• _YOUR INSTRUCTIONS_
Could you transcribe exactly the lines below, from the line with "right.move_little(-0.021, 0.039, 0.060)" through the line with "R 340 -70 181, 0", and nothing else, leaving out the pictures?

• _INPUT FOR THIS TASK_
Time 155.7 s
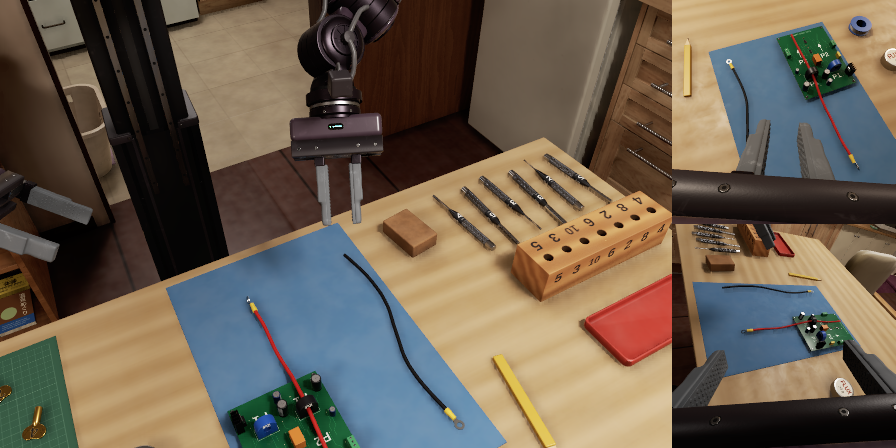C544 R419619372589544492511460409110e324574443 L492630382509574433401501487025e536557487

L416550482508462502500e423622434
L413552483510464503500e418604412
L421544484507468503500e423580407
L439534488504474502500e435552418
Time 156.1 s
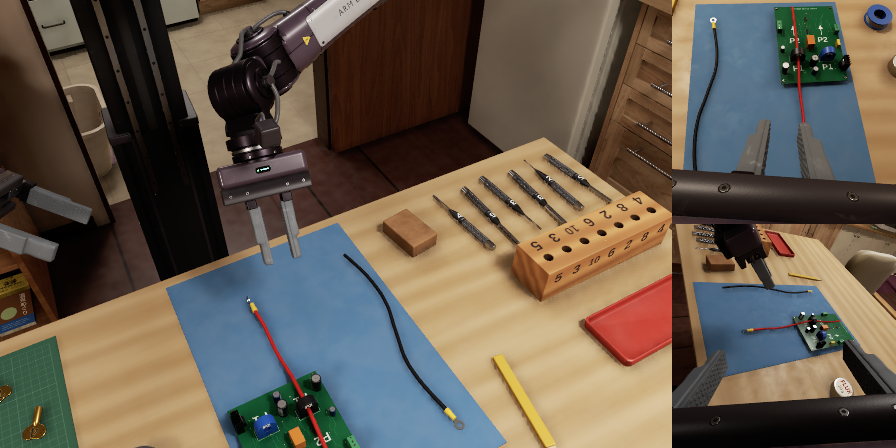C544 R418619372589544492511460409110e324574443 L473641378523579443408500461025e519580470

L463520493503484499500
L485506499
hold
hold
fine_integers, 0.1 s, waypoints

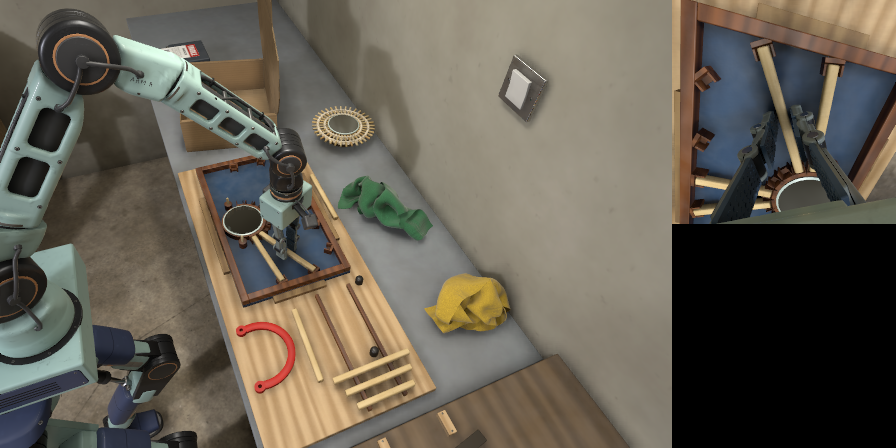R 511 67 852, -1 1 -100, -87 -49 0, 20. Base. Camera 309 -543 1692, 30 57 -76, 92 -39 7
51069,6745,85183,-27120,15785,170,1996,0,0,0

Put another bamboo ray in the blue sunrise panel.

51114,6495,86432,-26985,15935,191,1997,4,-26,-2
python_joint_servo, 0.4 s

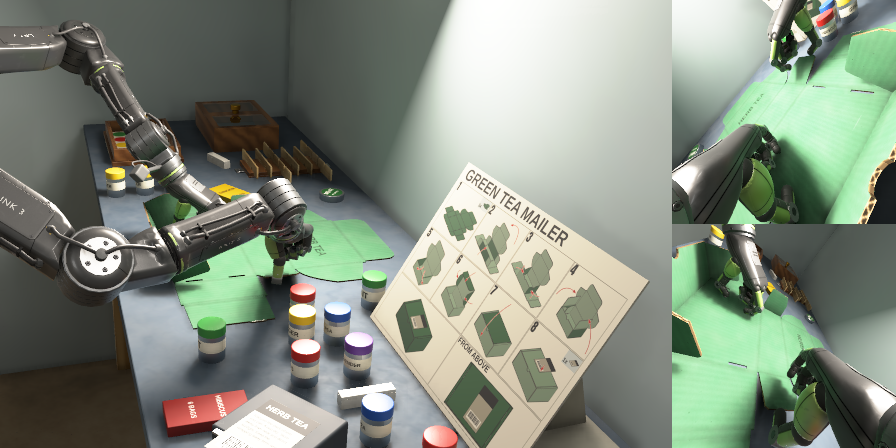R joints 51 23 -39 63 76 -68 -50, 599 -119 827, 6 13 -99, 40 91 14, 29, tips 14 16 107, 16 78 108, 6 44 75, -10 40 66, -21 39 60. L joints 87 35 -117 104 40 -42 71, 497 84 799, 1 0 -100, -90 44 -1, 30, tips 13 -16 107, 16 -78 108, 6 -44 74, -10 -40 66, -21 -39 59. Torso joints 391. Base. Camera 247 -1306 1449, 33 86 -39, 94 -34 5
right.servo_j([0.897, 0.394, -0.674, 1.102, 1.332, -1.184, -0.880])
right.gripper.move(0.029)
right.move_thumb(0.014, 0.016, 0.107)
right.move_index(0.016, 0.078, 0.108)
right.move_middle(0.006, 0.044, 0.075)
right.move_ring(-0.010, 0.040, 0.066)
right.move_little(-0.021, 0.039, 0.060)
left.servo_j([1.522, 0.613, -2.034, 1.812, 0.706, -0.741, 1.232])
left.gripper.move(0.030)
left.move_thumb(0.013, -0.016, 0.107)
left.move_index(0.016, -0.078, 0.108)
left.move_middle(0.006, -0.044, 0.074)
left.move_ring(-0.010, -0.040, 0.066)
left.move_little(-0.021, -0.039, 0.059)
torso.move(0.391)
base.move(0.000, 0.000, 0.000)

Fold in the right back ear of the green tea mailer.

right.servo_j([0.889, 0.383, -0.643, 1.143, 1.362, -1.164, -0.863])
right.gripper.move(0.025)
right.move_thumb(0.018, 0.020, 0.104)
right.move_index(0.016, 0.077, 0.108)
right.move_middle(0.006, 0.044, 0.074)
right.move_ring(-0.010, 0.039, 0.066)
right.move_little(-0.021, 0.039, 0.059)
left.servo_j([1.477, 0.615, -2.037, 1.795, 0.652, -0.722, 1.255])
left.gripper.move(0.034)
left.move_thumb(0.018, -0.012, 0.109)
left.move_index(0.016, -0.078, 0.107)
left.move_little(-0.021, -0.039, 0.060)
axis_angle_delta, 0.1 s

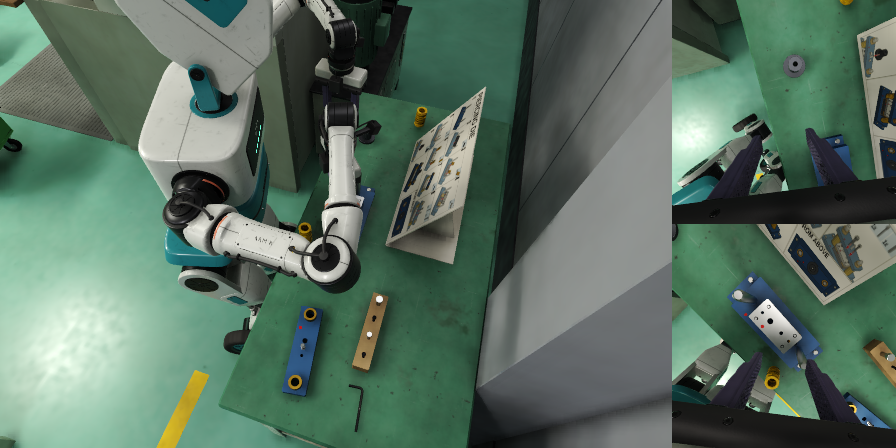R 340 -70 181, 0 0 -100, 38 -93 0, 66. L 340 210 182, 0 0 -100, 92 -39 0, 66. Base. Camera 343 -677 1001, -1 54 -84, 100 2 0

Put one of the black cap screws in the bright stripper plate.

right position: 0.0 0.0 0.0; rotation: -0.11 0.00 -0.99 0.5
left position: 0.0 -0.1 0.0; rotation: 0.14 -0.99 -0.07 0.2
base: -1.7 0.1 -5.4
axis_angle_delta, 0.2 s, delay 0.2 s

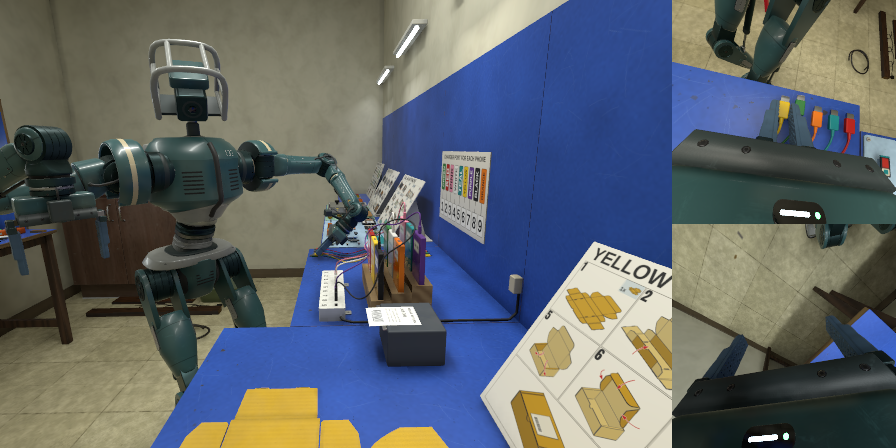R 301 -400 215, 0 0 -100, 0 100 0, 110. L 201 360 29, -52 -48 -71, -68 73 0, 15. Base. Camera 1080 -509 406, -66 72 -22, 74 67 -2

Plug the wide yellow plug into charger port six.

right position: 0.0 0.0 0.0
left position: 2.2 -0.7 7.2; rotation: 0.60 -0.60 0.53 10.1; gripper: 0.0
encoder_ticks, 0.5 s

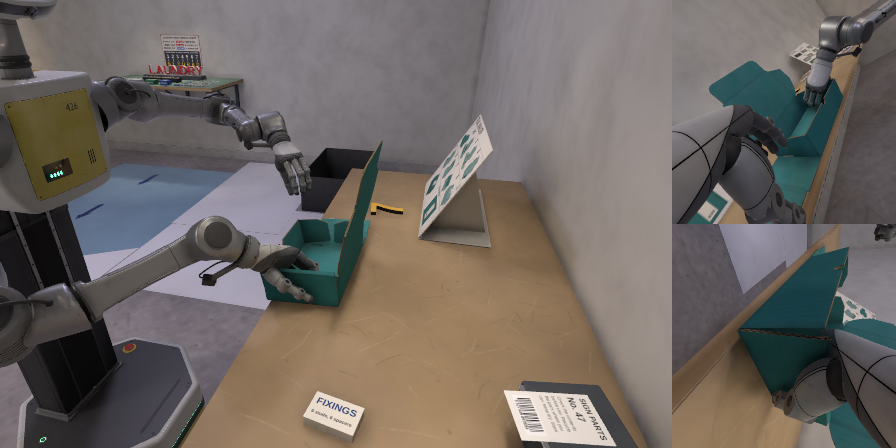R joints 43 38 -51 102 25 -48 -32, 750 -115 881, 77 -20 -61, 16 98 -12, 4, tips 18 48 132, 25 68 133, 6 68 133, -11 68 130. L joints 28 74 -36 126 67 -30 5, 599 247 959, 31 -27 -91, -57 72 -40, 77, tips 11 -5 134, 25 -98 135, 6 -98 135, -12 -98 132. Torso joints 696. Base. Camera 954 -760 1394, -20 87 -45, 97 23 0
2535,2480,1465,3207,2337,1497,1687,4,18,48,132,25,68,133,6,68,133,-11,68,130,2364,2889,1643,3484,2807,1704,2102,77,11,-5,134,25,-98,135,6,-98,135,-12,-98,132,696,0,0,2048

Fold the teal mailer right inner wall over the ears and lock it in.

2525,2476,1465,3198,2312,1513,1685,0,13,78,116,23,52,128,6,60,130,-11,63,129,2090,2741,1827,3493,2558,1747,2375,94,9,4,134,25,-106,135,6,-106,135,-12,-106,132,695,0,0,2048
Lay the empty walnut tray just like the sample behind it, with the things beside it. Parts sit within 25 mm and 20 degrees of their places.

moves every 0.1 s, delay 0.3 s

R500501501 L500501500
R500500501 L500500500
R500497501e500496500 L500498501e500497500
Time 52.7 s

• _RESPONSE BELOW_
right.move_little(-0.021, 0.039, 0.060)
left.servo_j([1.522, 0.613, -2.034, 1.812, 0.706, -0.741, 1.232])
left.gripper.move(0.030)
left.move_thumb(0.013, -0.016, 0.107)
left.move_index(0.016, -0.078, 0.108)
left.move_middle(0.006, -0.044, 0.074)
left.move_ring(-0.010, -0.040, 0.066)
left.move_little(-0.021, -0.039, 0.059)
torso.move(0.391)
base.move(0.000, 0.000, 0.000)

Fold in the right back ear of the green tea mailer.

right.servo_j([0.889, 0.383, -0.643, 1.143, 1.362, -1.164, -0.863])
right.gripper.move(0.025)
right.move_thumb(0.018, 0.020, 0.104)
right.move_index(0.016, 0.077, 0.108)
right.move_middle(0.006, 0.044, 0.074)
right.move_ring(-0.010, 0.039, 0.066)
right.move_little(-0.021, 0.039, 0.059)
left.servo_j([1.477, 0.615, -2.037, 1.795, 0.652, -0.722, 1.255])
left.gripper.move(0.034)
left.move_thumb(0.018, -0.012, 0.109)
left.move_index(0.016, -0.078, 0.107)
left.move_little(-0.021, -0.039, 0.060)
axis_angle_delta, 0.1 s

R 340 -70 181, 0 0 -100, 38 -93 0, 66. L 340 210 182, 0 0 -100, 92 -39 0, 66. Base. Camera 343 -677 1001, -1 54 -84, 100 2 0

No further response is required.